She turned away from the apple pie in the window and stared across the room as tears filled her eyes. Everything was exactly the same as it had always been - the "beast" stood humming near the back door, the red chrome rimmed tables contained its trademark bowl of red delicious apples, the black and white checkered floor intact minus a few markings of time. But yet, everything was different. The single speaker dial radio was silent, with refrains of Frankie Valley and Elvis only a faded memory. The double oven that finished countless meat-loafs and Thanksgiving turkeys was eerily cold. It was as if the life she had formerly known, had never existed. Tears streamed down her face, as she allowed her head to fall into her hands for comfort.
Once composed, she instinctively looked down at her hands. They looked just like her mother's. She had never really stopped to notice that before. She had spent most of her life trying to escape her mother's ideals, her advice, her guidance and at times her shadow. But there, in that little red kitchen she realized that it was impossible.
She knew what she had to do. She drug one of the red vinyl chairs from the table, missing her mother's ever present gardening clogs, in front of "the beast" in order to reach the high cupboards above it.

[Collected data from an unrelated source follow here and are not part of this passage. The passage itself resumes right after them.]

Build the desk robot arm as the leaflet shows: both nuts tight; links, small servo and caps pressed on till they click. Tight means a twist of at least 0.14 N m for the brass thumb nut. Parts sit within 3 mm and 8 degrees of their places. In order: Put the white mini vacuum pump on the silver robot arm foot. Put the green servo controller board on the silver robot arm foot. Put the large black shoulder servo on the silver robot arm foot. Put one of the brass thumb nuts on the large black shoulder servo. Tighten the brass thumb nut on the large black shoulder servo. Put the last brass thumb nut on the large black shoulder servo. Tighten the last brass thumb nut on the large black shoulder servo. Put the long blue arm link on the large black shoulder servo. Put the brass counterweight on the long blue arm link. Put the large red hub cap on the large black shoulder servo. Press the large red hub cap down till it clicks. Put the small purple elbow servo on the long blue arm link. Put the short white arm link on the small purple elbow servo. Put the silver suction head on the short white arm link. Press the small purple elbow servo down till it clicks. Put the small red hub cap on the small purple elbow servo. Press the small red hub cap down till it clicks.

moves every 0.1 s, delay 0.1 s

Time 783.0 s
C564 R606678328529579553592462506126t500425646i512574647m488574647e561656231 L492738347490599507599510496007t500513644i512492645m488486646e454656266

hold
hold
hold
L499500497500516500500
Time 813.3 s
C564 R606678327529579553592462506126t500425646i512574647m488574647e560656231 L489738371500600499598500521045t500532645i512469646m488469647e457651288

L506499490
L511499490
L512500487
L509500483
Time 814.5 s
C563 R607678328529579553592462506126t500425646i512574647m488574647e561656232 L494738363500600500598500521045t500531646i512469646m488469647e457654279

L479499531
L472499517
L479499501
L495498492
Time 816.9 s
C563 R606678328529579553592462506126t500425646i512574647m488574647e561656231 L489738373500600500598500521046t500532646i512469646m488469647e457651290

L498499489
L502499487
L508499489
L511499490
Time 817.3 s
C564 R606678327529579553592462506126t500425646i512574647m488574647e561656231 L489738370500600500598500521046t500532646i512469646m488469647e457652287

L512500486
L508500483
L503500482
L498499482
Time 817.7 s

Shaking slightly, she removed her shoes, climbed up on the chair, reached inside this seldom opened cupboard and grabbed down a well worn copy of her mother's favorite Betty Crocker cookbook. She carefully climbed down and she flipped through its time faded pages and placed it carefully on the counter. Walking slowly to the chrome and red table, she picked up that bowl of ever present red delicious apples and began peeling.
"I'm going to make and apple pie..." she thought to herself.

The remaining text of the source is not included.